Together with Médecins Sans Frontières and the World Health Organisation, we hosting a two day conference on the global response to Ebola. By pulling together and sharing the collective knowledge, we're working hard to ensure that, as a team, we have a head start on any future epidemics
This presentation was by John McGhie
2. Lesson learnt from PPE procurement
Position during 2014 –
• Development of group consensus on appropriate levels of PPE to
respond to outbreak. WHO – World Heath Organisation, MSF –
Médecins Sans Frontières, MOD, NHS, PHE – Public Health England,
NGO’s.
• Refinement of level of protection and associated standard operating
practises.
• Approach to market midway through development to ascertain current
stock levels and manufacturing lead time.
• Secure forward commitment of stocks and manufacturing slots with
each supplier.
• Package and ship to Sierra Leone – Airbridge direct and via UK.

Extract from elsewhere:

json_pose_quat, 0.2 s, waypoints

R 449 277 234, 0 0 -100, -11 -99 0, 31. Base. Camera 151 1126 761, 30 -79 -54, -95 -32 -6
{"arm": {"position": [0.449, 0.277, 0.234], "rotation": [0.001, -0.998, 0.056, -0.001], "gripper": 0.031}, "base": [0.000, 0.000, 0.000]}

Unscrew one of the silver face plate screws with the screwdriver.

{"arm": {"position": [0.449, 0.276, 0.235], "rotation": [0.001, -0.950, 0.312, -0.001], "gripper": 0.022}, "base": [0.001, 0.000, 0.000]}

3. Lesson learnt from PPE procurement
Post Response –
• Development of global standard of PPE for each primary VHF agreed by
all main responders / agencies.
• Development of global standard of testing protocols for each type of
PPE equipment. Current testing protocols varies from lab to lab.

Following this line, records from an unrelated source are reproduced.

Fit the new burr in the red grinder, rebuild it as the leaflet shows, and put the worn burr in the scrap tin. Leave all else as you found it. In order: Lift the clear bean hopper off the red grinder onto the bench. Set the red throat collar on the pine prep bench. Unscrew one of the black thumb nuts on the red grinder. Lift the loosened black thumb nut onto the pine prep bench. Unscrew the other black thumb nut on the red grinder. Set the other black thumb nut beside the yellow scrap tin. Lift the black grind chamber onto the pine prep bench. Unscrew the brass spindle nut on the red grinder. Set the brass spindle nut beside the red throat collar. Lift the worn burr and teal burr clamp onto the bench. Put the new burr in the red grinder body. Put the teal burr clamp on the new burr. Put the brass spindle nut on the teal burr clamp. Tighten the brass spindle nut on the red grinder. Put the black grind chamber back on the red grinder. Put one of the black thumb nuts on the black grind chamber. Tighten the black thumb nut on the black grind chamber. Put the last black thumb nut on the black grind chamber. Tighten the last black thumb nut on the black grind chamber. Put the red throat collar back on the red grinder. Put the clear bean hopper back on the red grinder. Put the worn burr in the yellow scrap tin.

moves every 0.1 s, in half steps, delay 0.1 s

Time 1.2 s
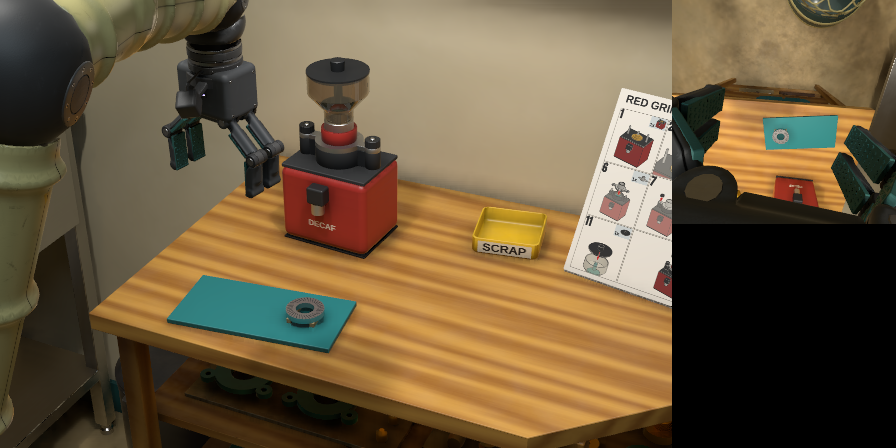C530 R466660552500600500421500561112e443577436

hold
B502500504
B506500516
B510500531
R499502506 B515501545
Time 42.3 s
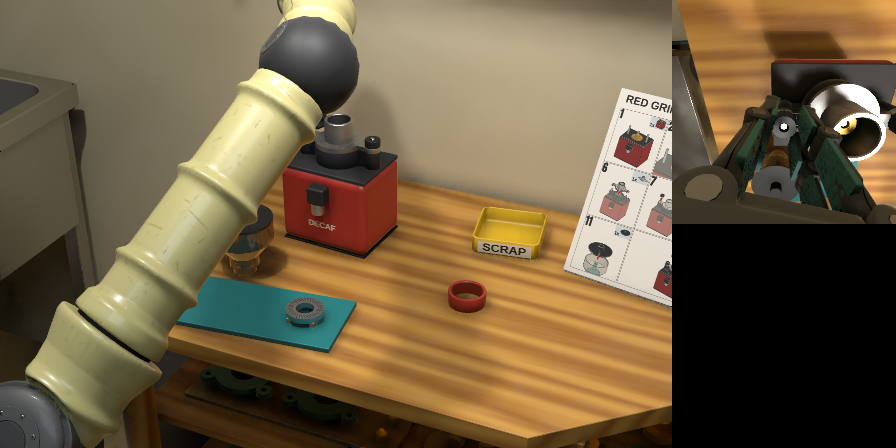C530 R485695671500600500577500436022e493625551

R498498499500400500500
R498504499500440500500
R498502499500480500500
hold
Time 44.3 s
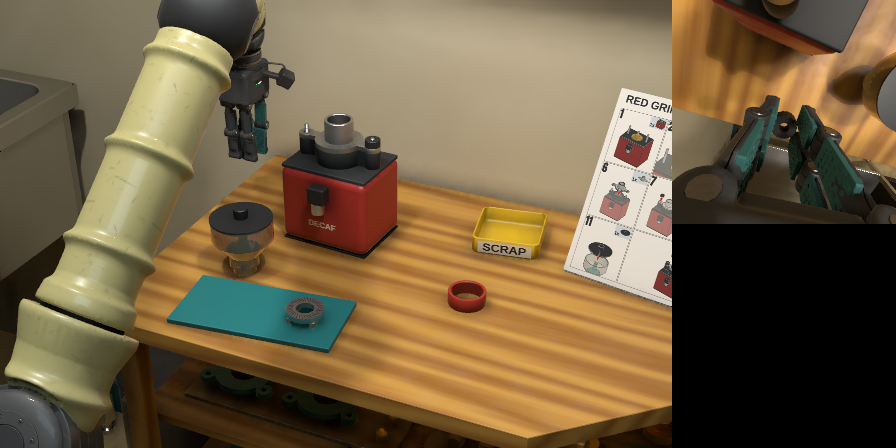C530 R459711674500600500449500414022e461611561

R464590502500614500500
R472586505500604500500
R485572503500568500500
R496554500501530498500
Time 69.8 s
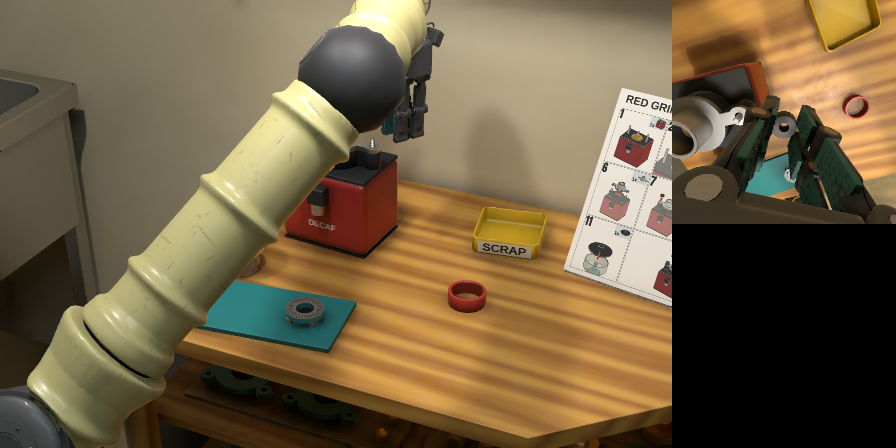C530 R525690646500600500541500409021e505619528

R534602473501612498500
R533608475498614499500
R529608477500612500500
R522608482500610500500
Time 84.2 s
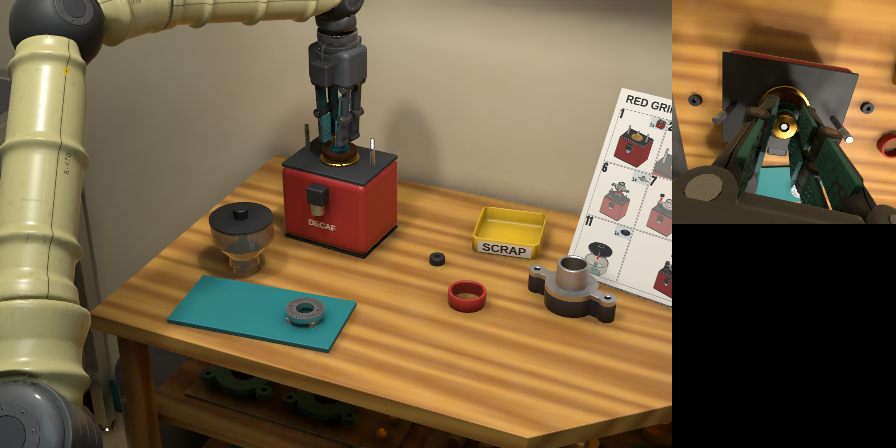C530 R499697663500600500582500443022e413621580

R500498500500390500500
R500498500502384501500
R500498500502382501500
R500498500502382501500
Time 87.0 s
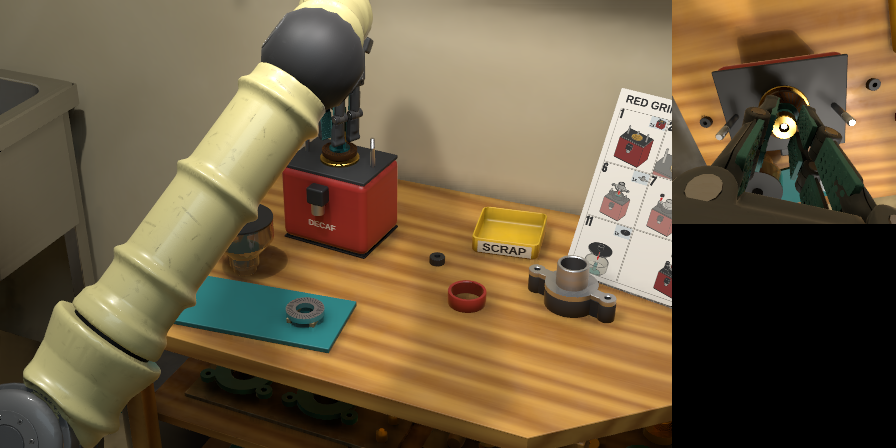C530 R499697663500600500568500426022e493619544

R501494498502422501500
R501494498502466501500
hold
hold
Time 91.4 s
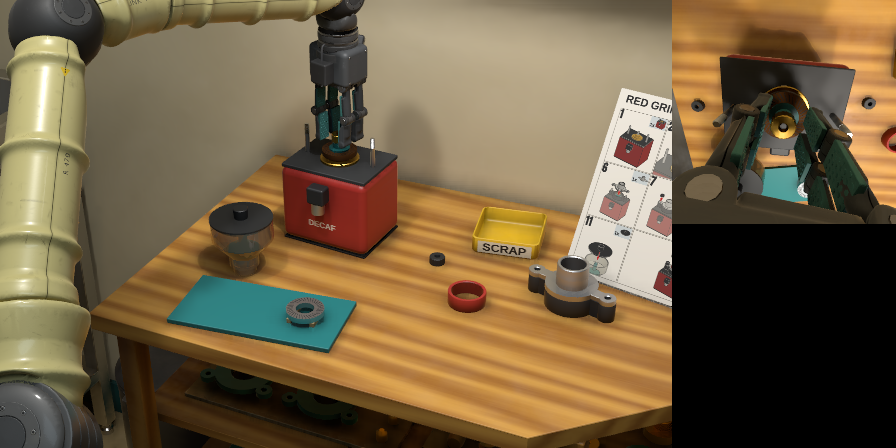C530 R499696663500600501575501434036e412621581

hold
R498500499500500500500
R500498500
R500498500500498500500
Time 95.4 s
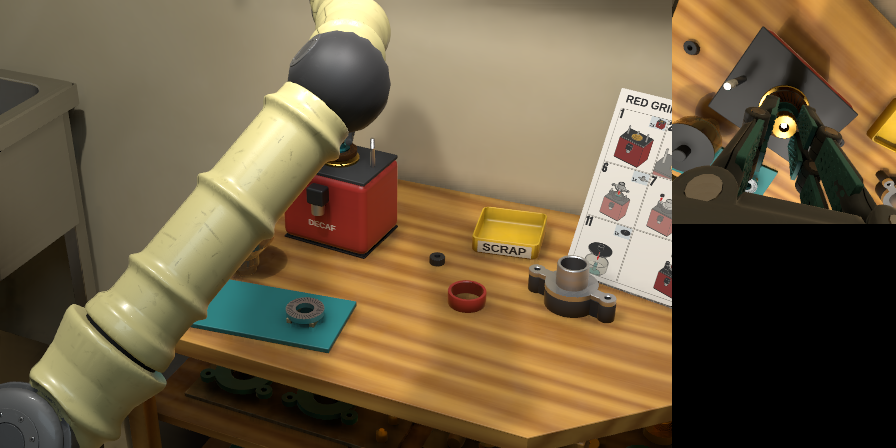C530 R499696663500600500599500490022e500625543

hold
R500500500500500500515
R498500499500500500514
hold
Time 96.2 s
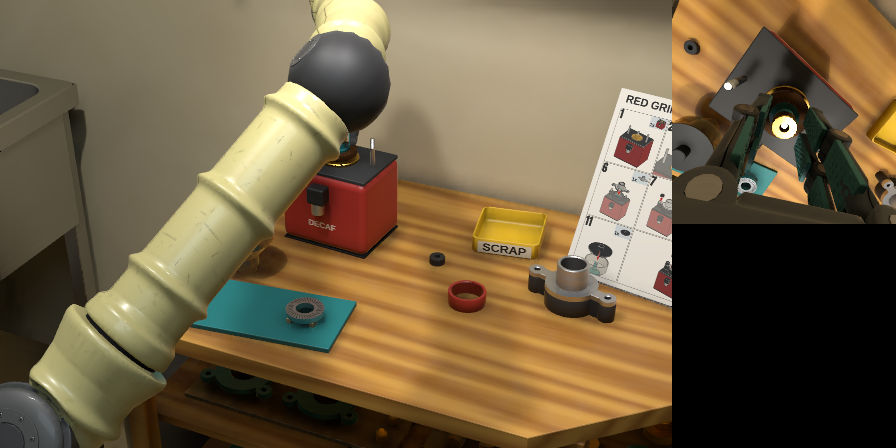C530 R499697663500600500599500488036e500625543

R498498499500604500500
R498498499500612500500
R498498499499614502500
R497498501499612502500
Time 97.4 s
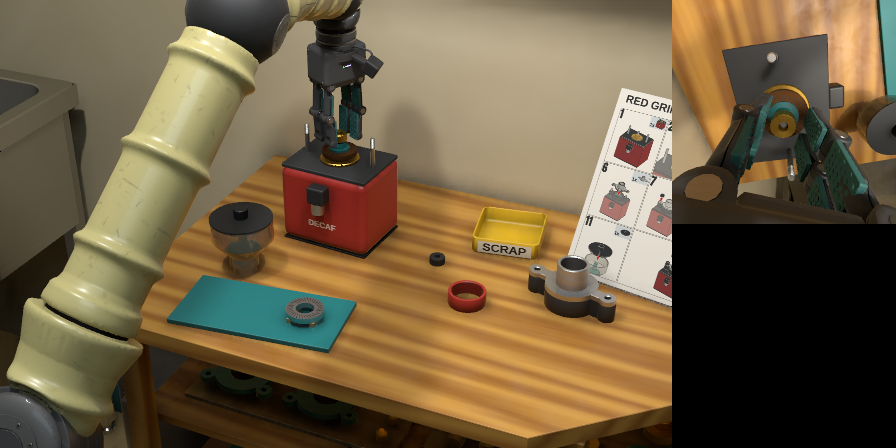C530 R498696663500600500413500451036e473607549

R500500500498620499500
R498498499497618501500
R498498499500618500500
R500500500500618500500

• Review previous outbreaks and agree global benchmarked level of
stock to be secured in centralised warehousing to respond to future
occurrences.
Achieved –
• Two CIPS procurement awards.
• Two Global supply chain awards.
• One Air freight award.
• One British Expertise award.
• Articles published in European / Africa Business Review, Supply
Management, UK National press.
4. Lesson learnt from PPE procurement
Benefits –
• All actors would have confidence in agreed levels of protection and
safety protocols in the use of the equipment appropriate to the type of
response.
• A routine laboratory testing regime to verify stockpile of PPE is fit for
purpose. Current life cycle is around 5 yrs. shelf life.
• Secured forward commitment from manufactures not during a
response period would allow for a gradual build up of stores,
maintaining set Quality Control processes.
• Cost effective purchase, shipping and storage would offset the high
price of air freight of goods during emergency
• Reduced possibility of bottlenecks in supplier manufacturing pipelines.
5. Lesson learnt from PPE procurement
UK’s achievements –
• The UK led the international response to the Ebola crisis in Sierra Leone and has
committed £427 million to ending the epidemic, largest bilateral donor.
• The UK's objective is to support the Government of Sierra Leone to maintain a
'resilient zero'.
• Over 1,500 British military personnel deployed to construct six UK funded
treatment centres from scratch and trained over 4,000 Sierra Leonean and
international healthcare workers.
• Over 150 NHS volunteers who worked on the frontline to support over 1,500
treatment and isolation beds — more than half of all the beds available for
Ebola patients in the country.
• Over 100 Public Health England staff ran three new laboratories, greatly
speeding up the diagnosis of people with Ebola-like symptoms.
• The UK delivered 2,800 tonnes of aid for the response. More than one million
PPE suits and 200 vehicles, including ambulances.